Description
Subsurface microbial communities play critical roles in the attenuation of anthropogenic contaminants, as well as global biogeochemical cycling. It has been established that bacterial partitioning (i.e., whether the organism is sediment attached or planktonic) may drastically affect the levels of metabolic activity and rates of bio-degradation. At the highly contaminated Field Research Center, sediment-attached cells account for upwards of 90% of total biomass but exhibit considerably lower metabolic activity (on a per cell basis). Due to inherent sampling challenges, accurate prediction of the distribution and partitioning of microbial communities within the subsurface remains largely unresolved. This, combined with the shift in partitioning driven by environmental perturbation, underscores the need for tools capable of measuring field relevant attachment/detachment kinetics.
Microfluidics allow for the direct observation of attachment kinetics, which at larger scales are obscured by microbial growth, the destructive nature of sediment sampling, and the inability to capture data over relevant timescales. However, to date, microfluidic devices have largely lacked field relevance, limiting their applicability to larger scales. To directly observe attachment kinetics while minimizing microbial growth effects and preserving field relevance, we developed silicon microfluidic devices derived from field‑based, micro-computed tomography. Multiple device geometries have been produced, iteratively incorporating relevant surface charge, roughness, tortuosity, and pore‑throat distributions, all of which could substantially impact partitioning. Developed microfluidic platforms also offer the advantage of allowing direct comparison with more traditional mesoscale transport approaches, such as packed bed reactors (PBRs). Fabricated devices have been used to investigate the transport of the gram-negative, GFP expressing, field isolate Stenotrophomonas GW821-FHT01H02 (H02), a highly ubiquitous bacterium in both groundwater and sediments. Here, we compare bacterial transport behavior at field‑relevant velocities across these scales and demonstrate that incorporating attachment and detachment rates measured at the microscale improves the prediction of transport times in mesoscale models.

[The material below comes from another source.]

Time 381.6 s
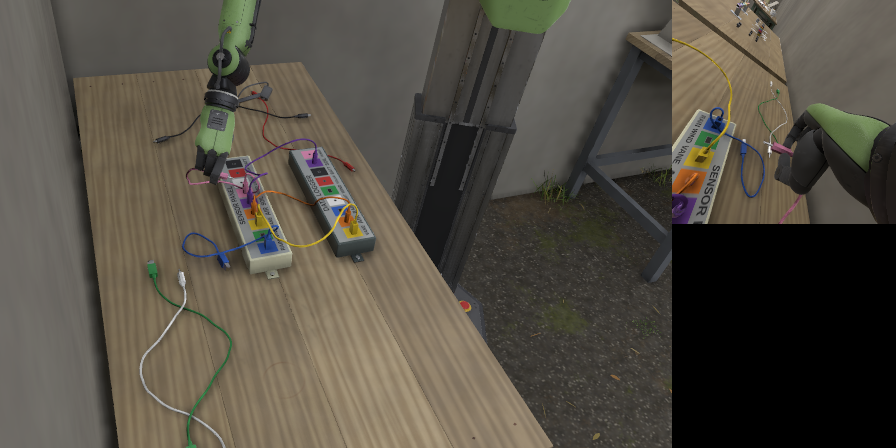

Analysis of other environmental variables (e.g., pH, DO, and heavy metals) have previously failed to explain in-situ partitioning of H02. Our results indicate that small changes in seepage velocity substantially change H02 attachment kinetics. An increase in velocity from 7 to 14 mm/hr resulted in an approximate 3x reduction in bacterial attachment, mirroring results from the PBR studies. Under the high flow condition, an equilibrium detachment rate of 8%/hr was observed, while no appreciable detachment was observed under the low flow condition. Additionally, we combined image‑processing techniques with computational fluid dynamics modeling to examine how localized fluid shear influences bacterial attachment. Results indicate a greater tendency for cells to attach to the shadowed side of columns, with this preference becoming more pronounced with increased velocity.
Finally, to examine how community context may reshape these dynamics, we introduced an additional RFP‑expressing bacterial field isolate into the devices (Pseudomonas N2E2). N2E2, an efficient biofilm former, altered the relationship between velocity and H02 partitioning, allowing H02 to form biofilms at velocities exceeding its typical tolerance. Together, these findings establish a cross‑scale framework in which microscale measurements and hydrodynamic mapping inform mesoscale transport predictions, advancing mechanistic understanding of microbial attachment and partitioning in porous media.